Using Bayesian Networks to forecast barrier island geomorphology and impacts to piping plover habitat due to sea-level rise
About Dr. Ben Gutiérrez
Dr. Gutierrez is a Geologist with the U. S. Geological Survey's Coastal and Marine Geology Program in Woods Hole, Massachusetts since 2005. He received his undergraduate degree in Environmental Geology from the College of William and Mary, his Master's in Oceanography from the MIT/WHOI Joint Program in Oceanography, and his Ph.D. in Geology from the University of South Carolina. His research focuses understanding the underlying geology of different coastal settings, as well as how ocean waves and ocean currents shape the coast. He has also been involved in efforts to expand the participation of under- represented minorities in the Earth and Ocean Sciences through the USGS and the Woods Hole Diversity Advisory Committee.
About the Seminar
The ability to evaluate the impact of sea-level rise (SLR) on coastal landforms and habitats is important for informing management and policy decisions. A particular area of concern exists along the east coast of the United States, where the evolution of barrier islands over the remainder of the 21st century and beyond will require management and policy decisions in order to effectively balance human development demands and the protection of habitat quality. We developed methods to evaluate the evolution of barrier islands and associated habitat changes for piping plovers (Charadrius melodus), a threatened species that relies on beach and barrier island habitats, under different SLR scenarios.
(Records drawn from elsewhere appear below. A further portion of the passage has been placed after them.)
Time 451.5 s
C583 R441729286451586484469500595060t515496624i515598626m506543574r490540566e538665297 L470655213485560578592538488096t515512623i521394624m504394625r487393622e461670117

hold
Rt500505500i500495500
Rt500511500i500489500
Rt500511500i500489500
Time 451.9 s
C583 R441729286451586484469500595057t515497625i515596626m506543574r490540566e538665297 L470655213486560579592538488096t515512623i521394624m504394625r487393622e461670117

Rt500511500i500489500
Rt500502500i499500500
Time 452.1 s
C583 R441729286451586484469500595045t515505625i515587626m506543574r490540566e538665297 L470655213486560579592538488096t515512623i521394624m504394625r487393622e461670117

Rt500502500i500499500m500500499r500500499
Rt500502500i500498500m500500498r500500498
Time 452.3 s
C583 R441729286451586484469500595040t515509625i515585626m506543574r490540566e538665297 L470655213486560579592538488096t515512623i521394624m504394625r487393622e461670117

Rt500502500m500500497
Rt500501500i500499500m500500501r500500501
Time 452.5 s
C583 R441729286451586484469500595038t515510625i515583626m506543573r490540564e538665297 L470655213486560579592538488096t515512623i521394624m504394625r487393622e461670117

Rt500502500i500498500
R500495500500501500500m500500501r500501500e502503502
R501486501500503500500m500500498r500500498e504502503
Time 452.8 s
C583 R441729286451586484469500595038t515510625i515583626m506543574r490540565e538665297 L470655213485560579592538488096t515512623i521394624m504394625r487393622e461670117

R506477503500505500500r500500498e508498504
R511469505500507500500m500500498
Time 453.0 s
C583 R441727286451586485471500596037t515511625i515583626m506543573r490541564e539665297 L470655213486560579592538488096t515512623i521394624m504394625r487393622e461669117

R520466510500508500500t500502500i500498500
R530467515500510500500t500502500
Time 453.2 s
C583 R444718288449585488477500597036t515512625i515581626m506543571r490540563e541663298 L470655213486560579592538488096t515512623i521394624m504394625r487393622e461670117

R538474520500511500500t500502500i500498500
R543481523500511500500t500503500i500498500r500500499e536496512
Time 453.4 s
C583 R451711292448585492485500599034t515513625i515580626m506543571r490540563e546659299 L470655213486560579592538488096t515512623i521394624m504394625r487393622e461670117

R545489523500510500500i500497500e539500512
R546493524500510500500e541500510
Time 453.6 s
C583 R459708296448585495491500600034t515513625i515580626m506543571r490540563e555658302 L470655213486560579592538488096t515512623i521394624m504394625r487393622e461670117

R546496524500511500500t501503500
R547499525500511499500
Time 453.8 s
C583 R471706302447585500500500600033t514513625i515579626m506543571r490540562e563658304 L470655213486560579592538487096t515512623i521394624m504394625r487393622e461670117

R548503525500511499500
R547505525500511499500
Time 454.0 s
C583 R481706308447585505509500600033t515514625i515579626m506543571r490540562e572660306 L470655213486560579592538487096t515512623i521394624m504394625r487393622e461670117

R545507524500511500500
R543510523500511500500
Our modeling approach provides probabilistic forecasts of barrier island morphology and habitat suitability under different rates of relative SLR. To implement this approach, we use Bayesian networks to predict the most likely (1) shoreline change rate, (2) barrier island morphology, and (3) plover habitat suitability. We show applications for several national parks and wildlife refuges in the northeastern United Sates. Our results show that distinct geomorphic conditions are associated with different long-term shoreline change rates and that shoreline change rates depend on SLR rates. This modeling framework also allows us to evaluate scenarios related to coastal management plans and/or future scenarios where shoreline-change rates may differ from those observed historically. Initial results show that modest SLR rates may increase the area of suitable piping plover nesting habitat in 50‒100 years and also indicate the level of effectiveness of certain management strategies in promoting habitat availability.